7. Rights of the Data Subject
Pursuant to EU Reg. 2016/679, the Data Subject has the right to:
- obtain confirmation of whether or not the Data Controller is processing their personal data;
- access their personal data and learn their origin (when not obtained directly from the Data Subject), the purposes of the processing, the data of the recipients, the retention period or, if not available, the criteria used to determine it;
- obtain the rectification of inaccurate personal data;
- obtain the deletion of their personal data from the databases of the Data Controller if they are no longer necessary for the purposes for which they were collected, or if the processing is unlawful, and in other cases under Article 17 GDPR;
- restrict the processing of their personal data, for example, where its accuracy is contested, for the time necessary for the Data Controller to verify it, and in other cases under Article 18 GDPR;
- receive their personal data in a structured, commonly used, and machine-readable format, also for transmission to another Data Controller (data portability).

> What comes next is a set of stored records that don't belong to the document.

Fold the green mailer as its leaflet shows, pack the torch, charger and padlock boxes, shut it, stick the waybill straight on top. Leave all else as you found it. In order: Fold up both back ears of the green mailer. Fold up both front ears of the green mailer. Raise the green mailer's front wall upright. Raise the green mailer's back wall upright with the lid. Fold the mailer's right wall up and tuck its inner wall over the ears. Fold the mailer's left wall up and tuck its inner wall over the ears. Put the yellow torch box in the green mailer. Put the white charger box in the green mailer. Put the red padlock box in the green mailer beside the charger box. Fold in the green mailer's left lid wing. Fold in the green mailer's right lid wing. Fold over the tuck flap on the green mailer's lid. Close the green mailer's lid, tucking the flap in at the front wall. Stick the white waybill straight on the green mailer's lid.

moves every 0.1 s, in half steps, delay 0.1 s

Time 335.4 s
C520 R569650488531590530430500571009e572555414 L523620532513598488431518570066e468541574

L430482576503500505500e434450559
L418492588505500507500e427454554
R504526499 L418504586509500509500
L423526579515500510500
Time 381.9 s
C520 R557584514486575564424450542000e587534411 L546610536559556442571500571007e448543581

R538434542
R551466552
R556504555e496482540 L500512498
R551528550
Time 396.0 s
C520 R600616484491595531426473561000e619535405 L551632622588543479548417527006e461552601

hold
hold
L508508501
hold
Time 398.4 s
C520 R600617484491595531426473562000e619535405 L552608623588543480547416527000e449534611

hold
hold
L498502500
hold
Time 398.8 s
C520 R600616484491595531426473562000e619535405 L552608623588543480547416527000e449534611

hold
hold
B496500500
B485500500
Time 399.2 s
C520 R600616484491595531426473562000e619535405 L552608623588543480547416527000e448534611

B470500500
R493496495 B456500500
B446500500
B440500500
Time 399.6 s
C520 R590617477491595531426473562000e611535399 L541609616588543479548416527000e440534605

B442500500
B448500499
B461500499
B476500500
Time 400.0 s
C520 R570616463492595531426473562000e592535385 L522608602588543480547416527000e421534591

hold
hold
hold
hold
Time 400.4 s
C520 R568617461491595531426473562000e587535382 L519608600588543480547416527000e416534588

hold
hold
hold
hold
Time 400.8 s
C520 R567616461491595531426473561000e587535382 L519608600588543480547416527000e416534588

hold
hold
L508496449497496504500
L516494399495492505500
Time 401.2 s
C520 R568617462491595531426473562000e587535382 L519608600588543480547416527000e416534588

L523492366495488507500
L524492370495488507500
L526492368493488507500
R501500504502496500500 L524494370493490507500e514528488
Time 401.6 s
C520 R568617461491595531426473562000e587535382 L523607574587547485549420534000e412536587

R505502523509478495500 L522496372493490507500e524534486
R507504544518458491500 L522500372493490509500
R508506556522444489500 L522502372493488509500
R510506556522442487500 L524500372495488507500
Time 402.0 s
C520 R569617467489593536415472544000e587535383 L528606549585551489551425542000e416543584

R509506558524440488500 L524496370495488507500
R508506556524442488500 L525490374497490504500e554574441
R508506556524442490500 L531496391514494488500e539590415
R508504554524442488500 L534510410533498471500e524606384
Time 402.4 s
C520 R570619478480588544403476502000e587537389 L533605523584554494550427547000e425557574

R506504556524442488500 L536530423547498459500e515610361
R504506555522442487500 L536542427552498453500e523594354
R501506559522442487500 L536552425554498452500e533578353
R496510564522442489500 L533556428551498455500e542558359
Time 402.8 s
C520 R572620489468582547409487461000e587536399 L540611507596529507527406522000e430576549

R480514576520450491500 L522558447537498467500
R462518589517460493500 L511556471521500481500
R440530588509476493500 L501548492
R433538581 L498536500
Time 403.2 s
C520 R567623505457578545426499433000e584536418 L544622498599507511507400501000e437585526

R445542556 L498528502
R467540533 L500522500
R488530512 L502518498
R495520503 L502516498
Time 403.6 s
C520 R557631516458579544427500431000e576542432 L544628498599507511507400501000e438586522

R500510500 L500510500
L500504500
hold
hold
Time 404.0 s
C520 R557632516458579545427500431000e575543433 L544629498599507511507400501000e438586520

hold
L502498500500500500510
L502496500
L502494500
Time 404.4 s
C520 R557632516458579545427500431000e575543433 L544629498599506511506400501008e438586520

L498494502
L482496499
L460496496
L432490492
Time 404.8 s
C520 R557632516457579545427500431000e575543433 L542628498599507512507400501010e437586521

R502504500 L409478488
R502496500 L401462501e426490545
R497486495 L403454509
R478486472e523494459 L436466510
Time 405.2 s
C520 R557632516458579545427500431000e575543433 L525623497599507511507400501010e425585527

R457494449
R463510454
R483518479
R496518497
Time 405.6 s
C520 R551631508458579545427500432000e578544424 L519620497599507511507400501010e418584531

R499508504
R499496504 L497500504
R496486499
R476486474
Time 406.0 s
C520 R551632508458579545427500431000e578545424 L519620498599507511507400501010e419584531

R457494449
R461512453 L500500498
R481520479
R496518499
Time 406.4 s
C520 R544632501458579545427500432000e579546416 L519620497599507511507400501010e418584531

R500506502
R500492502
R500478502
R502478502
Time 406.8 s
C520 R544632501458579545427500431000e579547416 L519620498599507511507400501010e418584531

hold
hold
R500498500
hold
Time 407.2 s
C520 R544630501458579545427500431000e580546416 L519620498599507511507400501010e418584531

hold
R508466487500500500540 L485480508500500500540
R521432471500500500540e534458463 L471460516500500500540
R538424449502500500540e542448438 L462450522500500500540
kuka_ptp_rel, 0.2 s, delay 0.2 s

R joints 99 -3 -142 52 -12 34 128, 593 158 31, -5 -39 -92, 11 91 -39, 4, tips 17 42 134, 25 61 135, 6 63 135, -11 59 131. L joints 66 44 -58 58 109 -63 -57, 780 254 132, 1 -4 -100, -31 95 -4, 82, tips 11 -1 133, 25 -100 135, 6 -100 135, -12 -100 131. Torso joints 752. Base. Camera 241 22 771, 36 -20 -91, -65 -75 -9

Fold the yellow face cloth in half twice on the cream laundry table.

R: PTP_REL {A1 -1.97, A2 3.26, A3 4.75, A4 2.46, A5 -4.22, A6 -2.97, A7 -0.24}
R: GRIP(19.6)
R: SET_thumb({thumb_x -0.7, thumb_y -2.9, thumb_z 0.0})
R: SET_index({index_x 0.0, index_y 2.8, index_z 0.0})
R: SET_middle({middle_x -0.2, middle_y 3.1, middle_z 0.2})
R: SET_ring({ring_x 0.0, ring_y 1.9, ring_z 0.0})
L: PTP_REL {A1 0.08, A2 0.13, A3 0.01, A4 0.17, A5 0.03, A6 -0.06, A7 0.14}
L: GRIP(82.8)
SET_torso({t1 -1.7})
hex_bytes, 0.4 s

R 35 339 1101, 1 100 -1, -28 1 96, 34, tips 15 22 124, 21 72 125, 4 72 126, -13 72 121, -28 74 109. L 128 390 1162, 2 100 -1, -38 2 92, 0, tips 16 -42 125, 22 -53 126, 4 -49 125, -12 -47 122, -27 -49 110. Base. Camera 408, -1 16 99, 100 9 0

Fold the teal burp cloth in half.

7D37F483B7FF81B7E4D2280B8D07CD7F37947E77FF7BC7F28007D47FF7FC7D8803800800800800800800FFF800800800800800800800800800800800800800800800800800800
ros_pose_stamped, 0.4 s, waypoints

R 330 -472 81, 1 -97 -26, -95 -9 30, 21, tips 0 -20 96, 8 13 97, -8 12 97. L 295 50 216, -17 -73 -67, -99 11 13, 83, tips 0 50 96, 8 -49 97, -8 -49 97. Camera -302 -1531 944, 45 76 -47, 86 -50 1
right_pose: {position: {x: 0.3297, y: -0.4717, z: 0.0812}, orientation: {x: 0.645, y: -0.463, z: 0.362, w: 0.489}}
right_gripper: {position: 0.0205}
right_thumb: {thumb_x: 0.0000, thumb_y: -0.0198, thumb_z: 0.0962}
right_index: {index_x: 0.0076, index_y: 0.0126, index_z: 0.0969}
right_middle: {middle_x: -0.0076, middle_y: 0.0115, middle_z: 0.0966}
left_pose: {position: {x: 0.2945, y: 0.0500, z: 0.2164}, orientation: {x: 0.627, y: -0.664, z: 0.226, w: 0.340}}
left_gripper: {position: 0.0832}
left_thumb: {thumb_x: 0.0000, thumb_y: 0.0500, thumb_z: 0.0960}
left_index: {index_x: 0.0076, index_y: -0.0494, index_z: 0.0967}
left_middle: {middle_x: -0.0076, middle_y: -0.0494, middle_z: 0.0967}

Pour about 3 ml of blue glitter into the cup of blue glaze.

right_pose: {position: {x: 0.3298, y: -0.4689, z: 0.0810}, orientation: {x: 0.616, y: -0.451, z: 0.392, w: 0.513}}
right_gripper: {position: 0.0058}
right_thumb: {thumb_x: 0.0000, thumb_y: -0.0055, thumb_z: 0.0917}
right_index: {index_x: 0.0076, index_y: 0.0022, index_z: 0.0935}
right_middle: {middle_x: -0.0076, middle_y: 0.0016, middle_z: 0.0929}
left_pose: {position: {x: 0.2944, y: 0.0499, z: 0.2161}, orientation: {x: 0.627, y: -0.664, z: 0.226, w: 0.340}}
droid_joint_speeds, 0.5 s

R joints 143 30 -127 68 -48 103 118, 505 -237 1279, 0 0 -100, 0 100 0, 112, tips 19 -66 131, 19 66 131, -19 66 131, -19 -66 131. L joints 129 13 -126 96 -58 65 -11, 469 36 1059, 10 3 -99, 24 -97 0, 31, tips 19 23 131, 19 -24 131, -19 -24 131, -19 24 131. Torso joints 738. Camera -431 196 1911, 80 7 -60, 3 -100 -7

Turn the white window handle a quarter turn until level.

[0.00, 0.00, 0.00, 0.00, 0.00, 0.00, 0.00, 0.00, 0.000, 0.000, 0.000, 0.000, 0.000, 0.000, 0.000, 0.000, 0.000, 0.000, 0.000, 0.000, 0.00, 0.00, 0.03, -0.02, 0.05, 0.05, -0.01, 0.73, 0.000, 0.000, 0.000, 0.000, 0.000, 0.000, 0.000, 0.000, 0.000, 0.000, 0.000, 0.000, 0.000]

The Data Subject may exercise their rights by contacting the Data Controller in writing at the address https://www.firenzelegale.it/
The Data Controller must proceed without delay and, in any case, no later than one month from receipt of the request. The term may be extended by two months, in which case the Data Controller will inform the Data Subject within thirty days of the reasons for the extension.
8. Complaint
The Data Subject has the right to lodge a complaint with the Data Protection Authority.
If the Data Subject resides in a different EU member state or the breach of data protection law occurs in another EU country where the Data Controller is not established, the complaint should be addressed to the supervisory authority of that member state.
Filing a complaint does not preclude the Data Subject’s right to pursue other legal remedies.
9. Provision of Data and Consequences
Providing personal data is optional; however, if the Data Subject does not provide the requested personal data, the Data Controller will not be able to carry out the processing activities for the purposes indicated in point no. 2 of this notice.